The bottom line is that there is no substitute for using your own judgement when evaluating a study. Ask yourself just how likely it is that the null hypothesis is to be true, particularly when evaluating research purporting to offer ‘surprising’, ‘novel’, and ‘counterintuitive’ findings. You might find that the author’s statistically significant novel finding is itself likely to be a random variation, or as Andrew Gelman might say, the difference between significant and not-significant is not itself statistically significant.

Bad statistics and theoretical looseness

I’m actually a big fan of theory—I’m just not wild about the ways in which we (management and entrepreneurship scholars) test it. The driving reason is theoretical looseness; the ability to offer any number of theoretical explanations for a phenomenon of interest.

What concerns me most with theoretical looseness is that researchers often become blind to questioning results that don’t align with the preponderance of evidence in the literature. The race for publication, combined with the ability to offer what is a logically consistent—even if contradictory to most published research—explanation makes it all to easy to slip studies with flimsy results into the conversation.

In EO research, we see this often with studies purporting to find a nill, or a negative, effect of entrepreneurial behavior and firm growth. Is it possible? Sure. A good Bayesian will always allow for a non-zero prior, however small it might be. But is is logical? Well, therein lies the problem.
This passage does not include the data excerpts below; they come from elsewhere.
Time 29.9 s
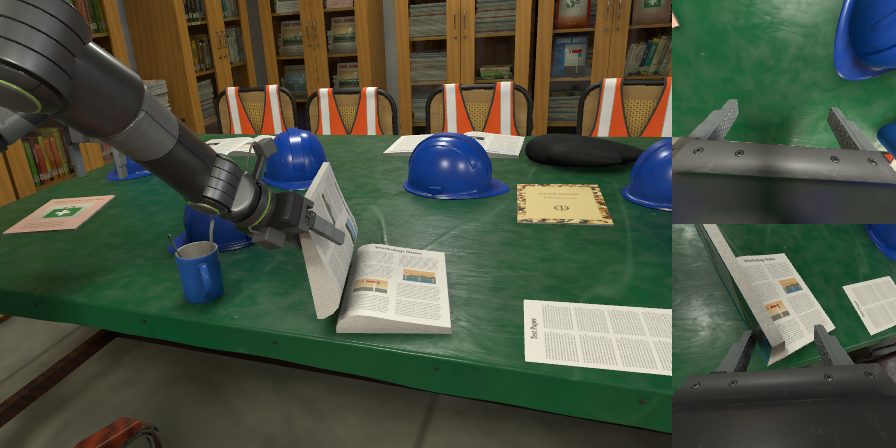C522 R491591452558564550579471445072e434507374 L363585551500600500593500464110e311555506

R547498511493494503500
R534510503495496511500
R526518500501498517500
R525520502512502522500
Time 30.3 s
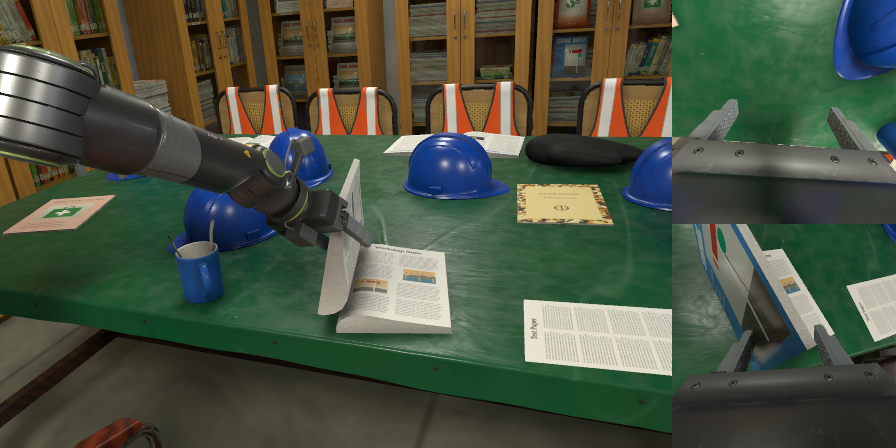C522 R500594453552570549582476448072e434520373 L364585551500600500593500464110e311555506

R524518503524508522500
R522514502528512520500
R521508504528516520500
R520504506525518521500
Because our theories are generally broad, or because we can pull from a plethora of possible theoretical explanations that rarely provide specific estimates of causal effects and magnitudes, it is easy to take a contradictory result and offer an argument about why being entrepreneurial results in a firm’s growth decreasing.

The problem is, researchers often don’t take the extra steps to evaluate the efficacy of the model he or she estimated. Even checking basics like distributional assumptions and outliers are foregone in the race to write up the results and send it out for review. As estimators have become easier to use thanks to point and click software and macros, it’s even easier for researchers to throw data into the black box, get three asterisks, and then find some theoretical rationale to explain seemingly inconsistent results. It’s just too easy for bad statistics but easy theorizing to get published.

The answer, as others have noted, is to slow the process down. Here I think pre-prints are particularly valuable, and one reason why I’ll be starting to use them myself. Ideas and results need time to percolate—to be looked at and to be challenged by the community. Once a paper is published it is simply too hard to ‘correct’ the record from one-off studies that, tragically, can become influential simply because they are ‘interesting’. In short, take the time to get it right, and avoid the temptation to pull a theoretical rabbit out of the hat when the results don’t align with the majority of the conversation.